Web Scraping With AIOHTTP in Python

Discover AIOHTTP for web scraping! Learn setup, features, and advanced techniques, plus a comparison with Requests for efficient data extraction.
14 min read
web scraping with aiohttp and python blog image

In this guide, you will explore:

  • What AIOHTTP is and the key features it provides
  • A step-by-step section on using AIOHTTP for web scraping
  • Advanced techniques for web scraping with AIOHTTP
  • An AIOHTTP vs Requests comparison for handling automated requests

Let’s dive in!

What Is AIOHTTP?

AIOHTTP is an asynchronous client/server HTTP framework built on top of Python’s asyncio. Unlike traditional HTTP clients, AIOHTTP uses client sessions to maintain connections across multiple requests. That makes it an efficient choice for high-concurrency session-based tasks.

⚙️ Features

  • Supports both the client and server sides of the HTTP protocol.
  • Provides native support for WebSockets (both client and server).
  • Offers middleware and pluggable routing for web servers.
  • Efficiently handles streaming large data.
  • Includes client session persistence, enabling connection reuse and reducing overhead for multiple requests.

Scraping with AIOHTTP: Step-By-Step Tutorial

In the context of web scraping, AIOHTTP is just an HTTP client to fetch the raw HTML content of a page. To parse and extract data from that HTML, you then need an HTML parser like BeautifulSoup.

Follow this section to learn how to use AIOHTTP for web scraping with BeautifulSoup!

Warning: Although AIOHTTP is used primarily in the initial stages of the process, we will guide you through the entire scraping workflow. If you are interested in more advanced AIOHTTP web scraping techniques, feel free to skip ahead to the next chapter after Step 3.

Step #1: Setup Your Scraping Project

Ensure that Python 3+ is installed on your machine. If not, download it from the official site and follow the installation instructions.

Next, create a directory for your AIOHTTP scraping project using this command:

mkdir aiohttp-scraper

Navigate into that directory and set up a virtual environment:

cd aiohttp-scraper
python -m venv env

Open the project folder in your preferred Python IDE. Visual Studio Code with the Python extension or PyCharm Community Edition are both valid choices.

Now, create a scraper.py file inside the project folder. It will be empty at first, but you will soon add the scraping logic to it.

In your IDE’s terminal, activate the virtual environment. On Linux or macOS, use:

./env/bin/activate

Equivalently, on Windows, run:

env/Scripts/activate

Great! You are all set up and ready to go.

Step #2: Set Up the Scraping Libraries

With the virtual environment activated, install AIOHTTP and BeautifulSoup using the command below:

pip install aiohttp beautifulsoup4

This will add both the aiohttp and beautifulsoup4 to your project’s dependencies.

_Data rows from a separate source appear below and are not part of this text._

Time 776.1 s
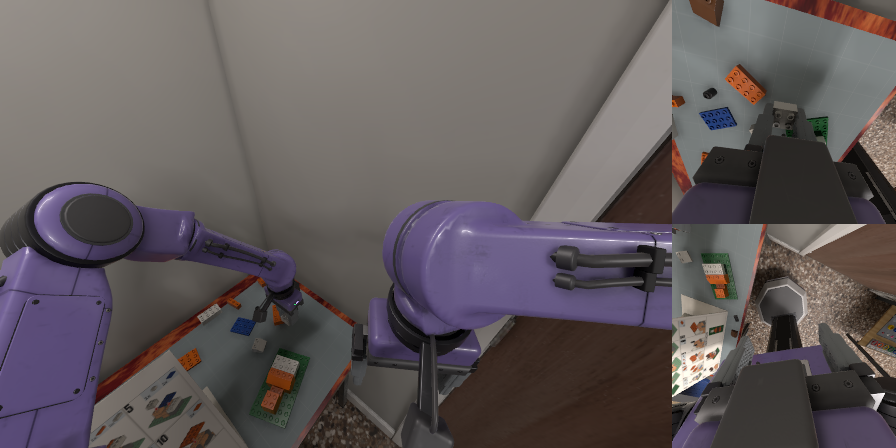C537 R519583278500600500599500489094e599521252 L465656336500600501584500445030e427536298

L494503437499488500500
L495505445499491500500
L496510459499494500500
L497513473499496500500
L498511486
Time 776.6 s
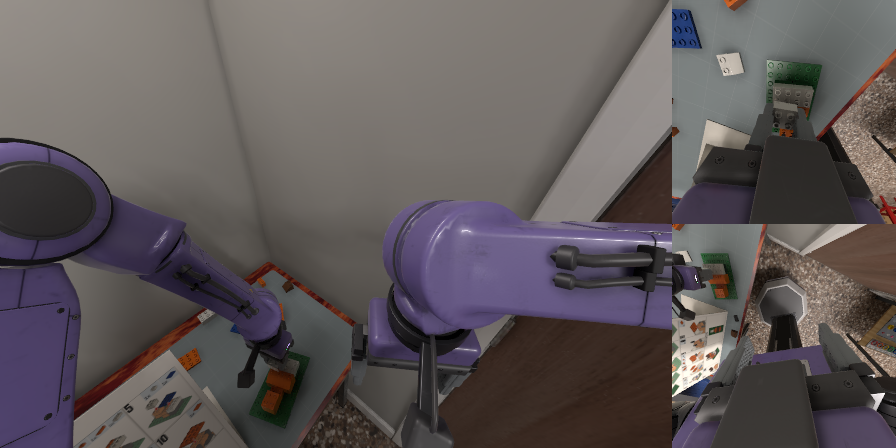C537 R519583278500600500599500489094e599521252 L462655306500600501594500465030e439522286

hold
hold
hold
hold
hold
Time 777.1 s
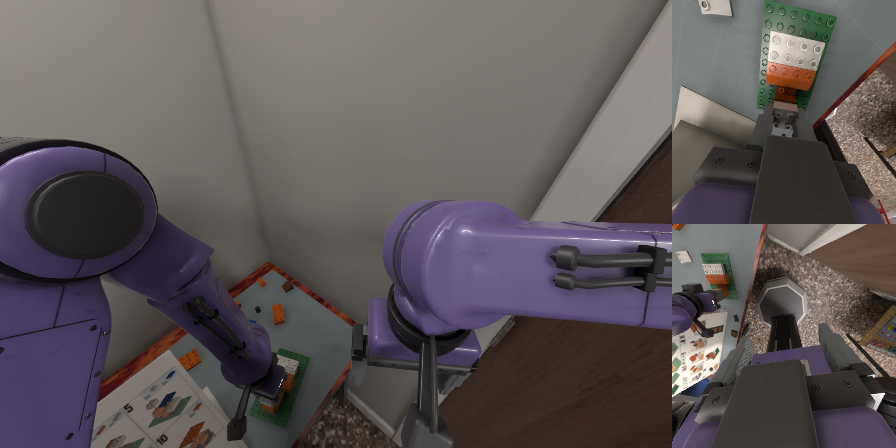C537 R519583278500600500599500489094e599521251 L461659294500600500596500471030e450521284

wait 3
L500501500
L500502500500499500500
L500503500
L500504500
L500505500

Import them into your scraper.py script:

import asyncio
import aiohttp 
from bs4 import BeautifulSoup

Note that aiohttp requires the asyncio to work.

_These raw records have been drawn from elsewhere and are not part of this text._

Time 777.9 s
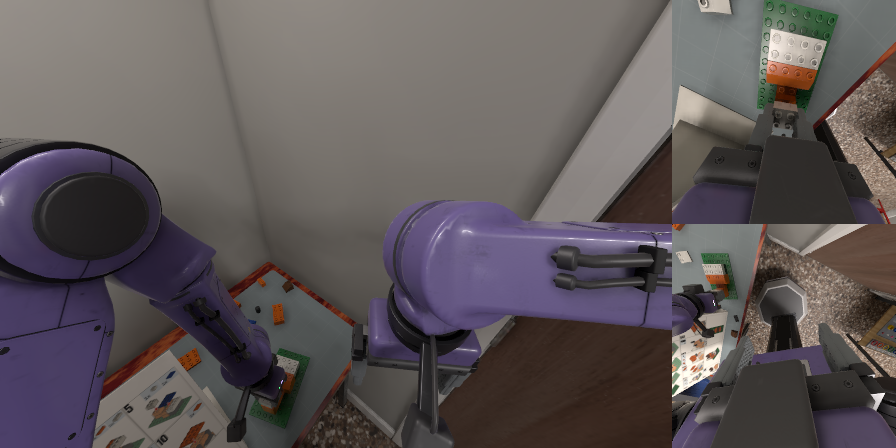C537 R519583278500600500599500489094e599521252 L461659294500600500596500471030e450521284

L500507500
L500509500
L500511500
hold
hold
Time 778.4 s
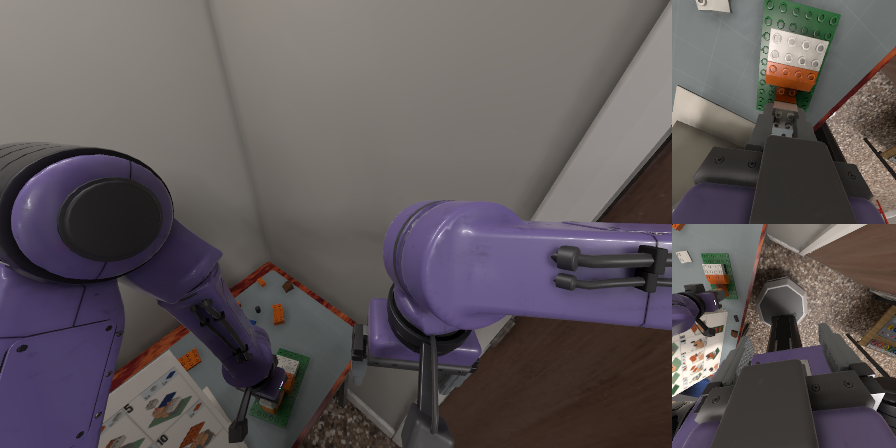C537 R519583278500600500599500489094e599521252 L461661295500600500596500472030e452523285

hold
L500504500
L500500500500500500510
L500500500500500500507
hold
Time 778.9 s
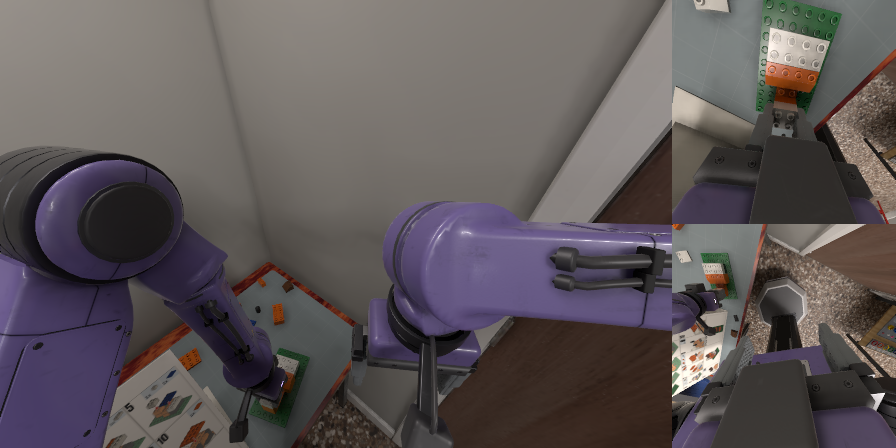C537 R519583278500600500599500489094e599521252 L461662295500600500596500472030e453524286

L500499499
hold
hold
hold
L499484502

Now, add the following async function workflow to your scrper.py file:

async def scrape_quotes():
    # Scraping logic...

# Run the asynchronous function
asyncio.run(scrape_quotes())

scrape_quotes() defines an asynchronous function where your scraping logic will run concurrently without blocking. Finally, asyncio.run(scrape_quotes()) starts and runs the asynchronous function.

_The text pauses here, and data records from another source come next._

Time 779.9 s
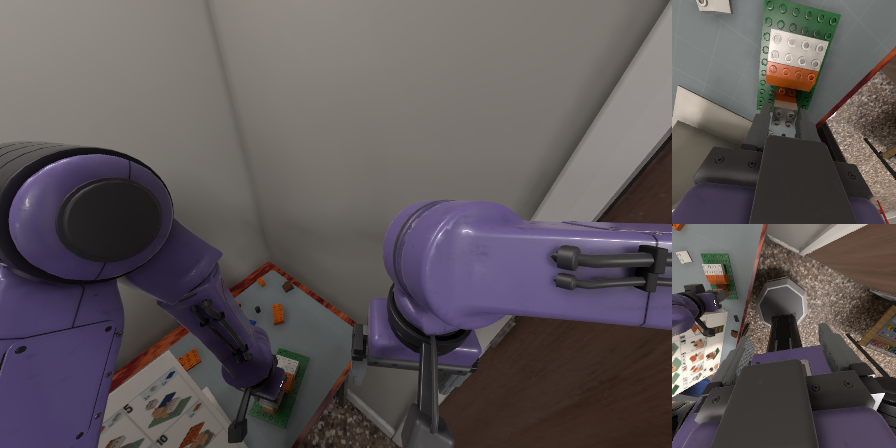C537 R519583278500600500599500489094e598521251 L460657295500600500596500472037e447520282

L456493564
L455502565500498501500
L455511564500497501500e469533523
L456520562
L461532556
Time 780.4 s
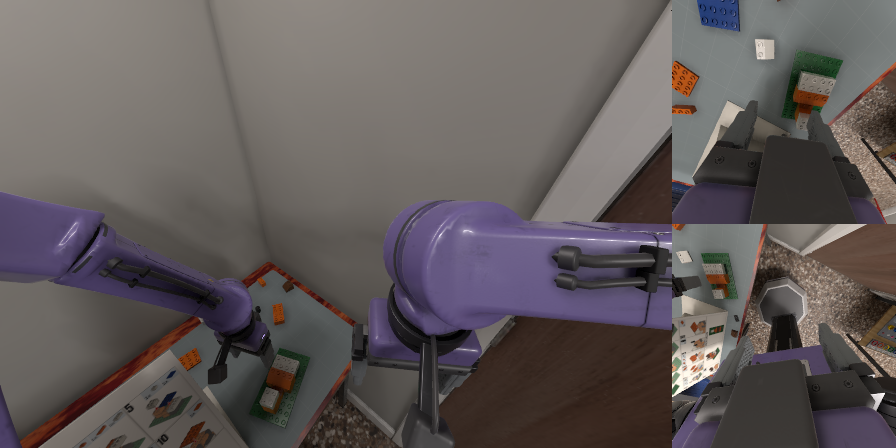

Awesome! You can proceed to the next step in your scraping workflow.

Step #3: Get the HTML of the Target Page

In this example, you will see how to scrape data from the “Quotes to Scrape” site:

The target site

With libraries like Requests or AIOHTTP, you would simply make a GET request and directly receive the HTML content of the page. However, AIOHTTP follows a different request lifecycle.

The AIOHTTP primary component is the ClientSession, which manages a pool of connections and supports Keep-Alive by default. Instead of opening a new connection for every request, it reuses connections, improving performance.

When making a request, the process typically involves three steps:

  1. Opening a session through ClientSession().
  2. Sending the GET request asynchronously with session.get().
  3. Accessing the response data with methods like await response.text().

This design allows the event loop to use different with contexts between operations without blocking, making it ideal for high-concurrency tasks.

Given that, you can use AIOHTTP to retrieve the HTML of the homepage with this logic:

async with aiohttp.ClientSession() as session:
    async with session.get("http://quotes.toscrape.com") as response:
        # Access the HTML of the target page
        html = await response.text()

Behind the scenes, AIOHTTP sends the request to the server and waits for the response, which contains the HTML of the page. Once the response is received, await response.text() extracts the HTML content as a string.

Print the html variable and you will see:

<!DOCTYPE html>
<html lang="en">
<head>
    <meta charset="UTF-8">
    <title>Quotes to Scrape</title>
    <link rel="stylesheet" href="/static/bootstrap.min.css">
    <link rel="stylesheet" href="/static/main.css">
</head>
<body>
    <!-- omitted for brevity... -->
</body>
</html>

Way to go! You successfully retrieved the HTML content of the target page. Time to parse this content and extract the data you need.

Step #4: Parse the HTML

Pass the HTML content into the BeautifulSoup constructor to parse it:

# Parse the HTML content using BeautifulSoup
soup = BeautifulSoup(html, "html.parser")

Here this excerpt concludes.